Roger M. Wilcox's review of

Full Metal Jacket

(First posted to Bad Movie Night in 2001 or so.)


For those of you who don't know, a "full metal jacket" isn't something you wear. It's the outer bronze covering that goes on a military bullet, to keep it from breaking apart or deforming when it hits its target. It turns a rifle into a "merciful" weapon, as getting hit with a metal-jacketed bullet will "merely" maim you instead of killing you in most cases.

Thus, in choosing Full Metal Jacket as the title of a movie, you might think that Stanley Kubrick was making a deep ironic statement, juxtaposing the horrors of war against politically-inspired attempts to make war seem "friendly", or some such. Nonsense. Kubrick named this film Full Metal Jacket as his way of saying, "Guns. Huh huh. Bang bang. Me like. Boom boom. Look at all the pretty corpses."

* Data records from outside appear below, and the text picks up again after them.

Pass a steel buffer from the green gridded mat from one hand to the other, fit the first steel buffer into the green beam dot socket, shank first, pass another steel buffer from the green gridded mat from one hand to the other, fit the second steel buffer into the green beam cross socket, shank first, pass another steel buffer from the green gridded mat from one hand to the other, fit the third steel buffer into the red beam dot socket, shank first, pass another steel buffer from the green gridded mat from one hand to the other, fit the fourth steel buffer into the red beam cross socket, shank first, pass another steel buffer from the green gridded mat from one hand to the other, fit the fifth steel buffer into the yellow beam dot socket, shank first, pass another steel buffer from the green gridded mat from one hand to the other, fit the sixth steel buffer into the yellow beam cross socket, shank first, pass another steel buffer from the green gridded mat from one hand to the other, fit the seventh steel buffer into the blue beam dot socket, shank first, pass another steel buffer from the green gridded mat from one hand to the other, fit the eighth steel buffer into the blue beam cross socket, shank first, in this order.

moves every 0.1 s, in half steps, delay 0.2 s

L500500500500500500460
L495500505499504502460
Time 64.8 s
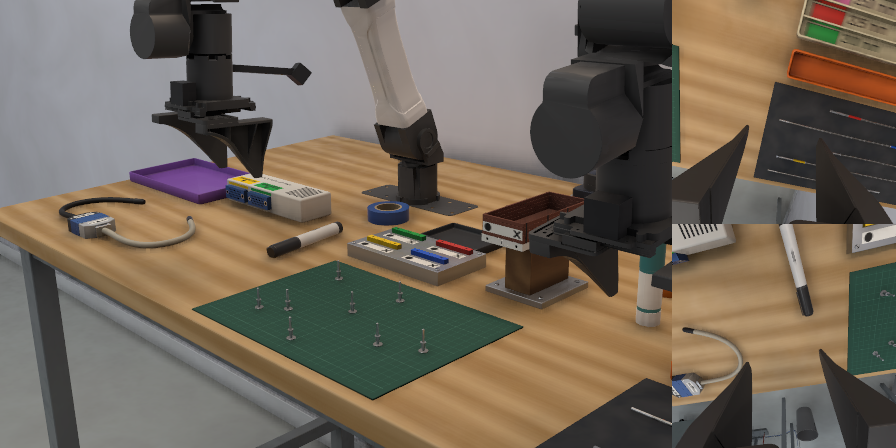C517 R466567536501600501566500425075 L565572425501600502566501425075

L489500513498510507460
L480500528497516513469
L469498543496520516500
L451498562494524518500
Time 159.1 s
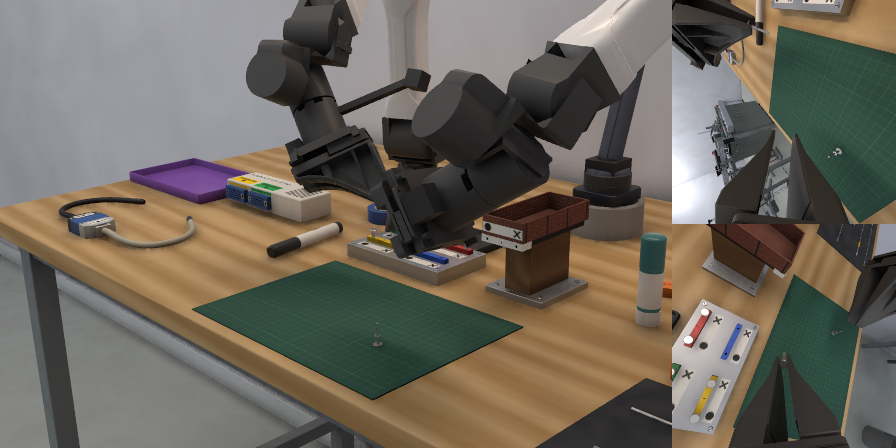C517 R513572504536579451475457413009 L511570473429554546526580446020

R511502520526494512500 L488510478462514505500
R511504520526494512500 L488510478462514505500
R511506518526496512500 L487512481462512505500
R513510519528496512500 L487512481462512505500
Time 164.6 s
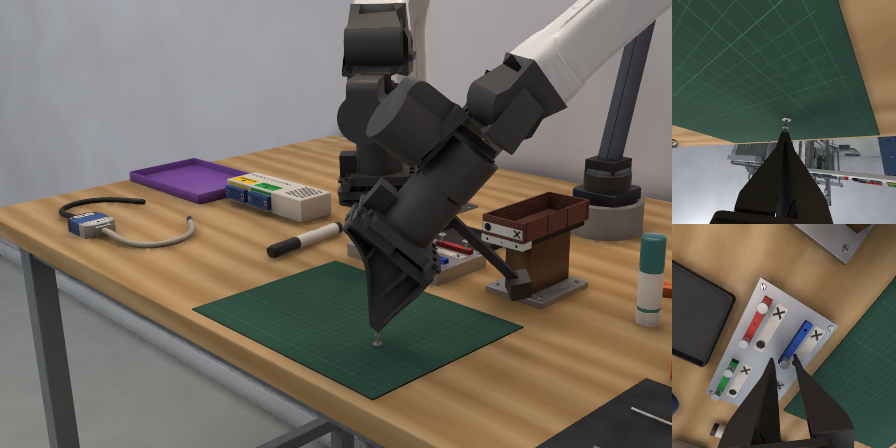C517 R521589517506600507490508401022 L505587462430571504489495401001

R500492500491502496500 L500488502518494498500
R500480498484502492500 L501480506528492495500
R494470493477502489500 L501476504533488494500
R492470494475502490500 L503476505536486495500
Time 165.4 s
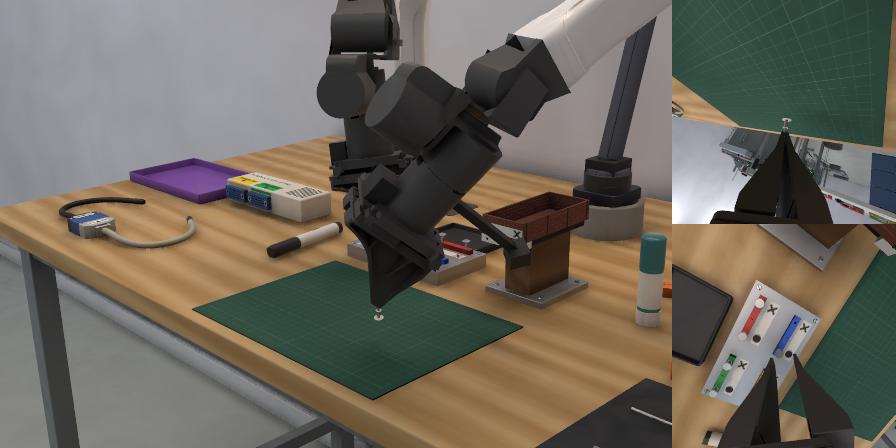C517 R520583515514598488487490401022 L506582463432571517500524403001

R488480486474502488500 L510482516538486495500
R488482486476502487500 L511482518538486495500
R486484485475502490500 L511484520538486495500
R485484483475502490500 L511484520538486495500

The first half of the movie was quite good. It performs a valuable public service. After seeing the first half of the movie, you will never ever EVER want to enlist in the military. This may save thousands of bright young people from turning their young-adulthoods over to a life of endless push-ups. The drill sargent from Space: Above and Beyond gets his brains blown out and everything.

But after the first half, things go downhill fast. The "horrors" of Vietnam consist of a marine infantry unit bungling around in a deserted town lost. The whole plot of the movie's second half is nothing more than that old, hackneyed comedy sketch about how guys never ask directions — only with a lot more gunfire. Bleah. Finally, they end up getting gunned down one by one by a sniper, whom they finally corner. It turns out to be a prostitute from the village they just left. Then the journalist hero learns the true meaning of Christmas. Well, okay, he learns that in the Vietnam war you have to shoot people, but the moral is basically the same.

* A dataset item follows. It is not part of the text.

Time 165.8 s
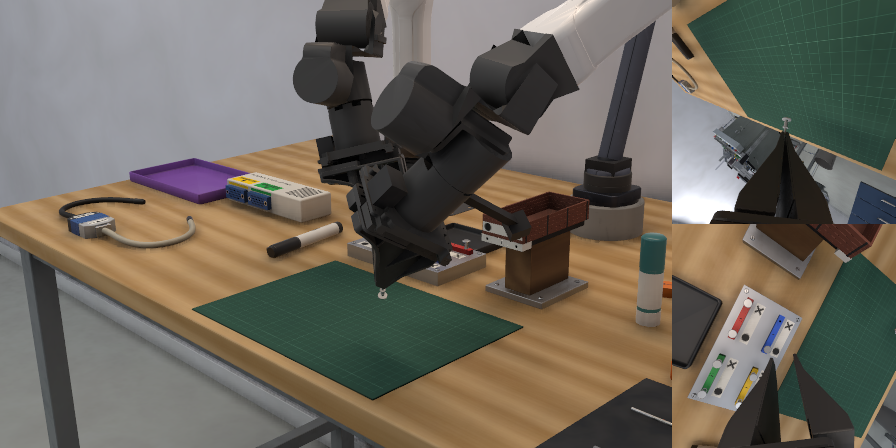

My worst gripe concerns the wooden acting in the climactic scene. The cornered sniper has been wounded and is begging the marines to kill her. Our journalist hero can hear her moans of pain, and can see the flames of anger burning in his buddies' eyes for the fallen comrades she's just killed. And what does he do? He puts on his dullest poker face and drones, "We can't just leave her like this." I mean he DRONES it. Gah. Not a twinge of nervousness or conflict or fear or hate in him or anything.

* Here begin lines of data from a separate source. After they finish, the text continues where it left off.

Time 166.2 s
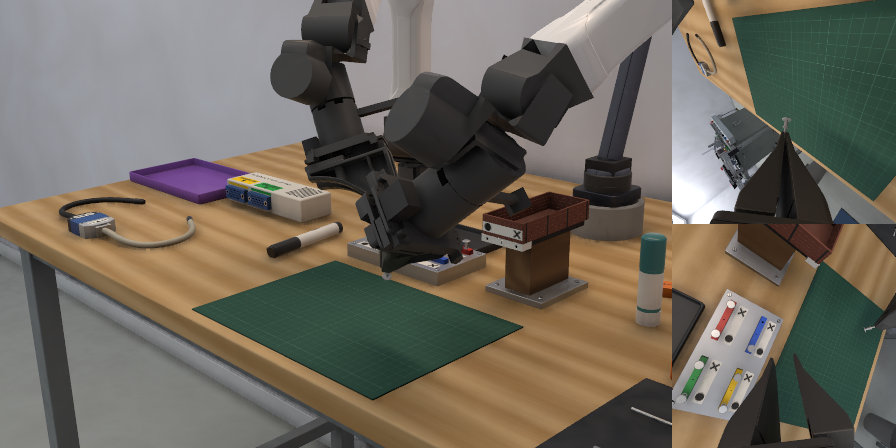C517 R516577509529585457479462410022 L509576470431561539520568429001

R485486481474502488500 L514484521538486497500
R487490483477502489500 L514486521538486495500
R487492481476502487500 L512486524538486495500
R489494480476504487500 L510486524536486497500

Movies like Full Metal Jacket and Platoon always seem to center around a hero who comes into the Vietnam war all moralistic and virtuous and ends up falling into despair. Okay. We get the message. The Vietnam war was horrible. We know. You can stop sending sweet little patriotic boys off to lose their innocence. The plot's getting old and predictable. In fact, considering the amount of TIME it takes for the heroes in these films to stop being perky rah-rah snotfaces, it almost makes the Vietnam war seem LESS horrifying. At least Apocalypse Now, for all its overbearing Francis Ford Coppola-ness, jumps into the war with everybody ALREADY clinically insane, like they should be.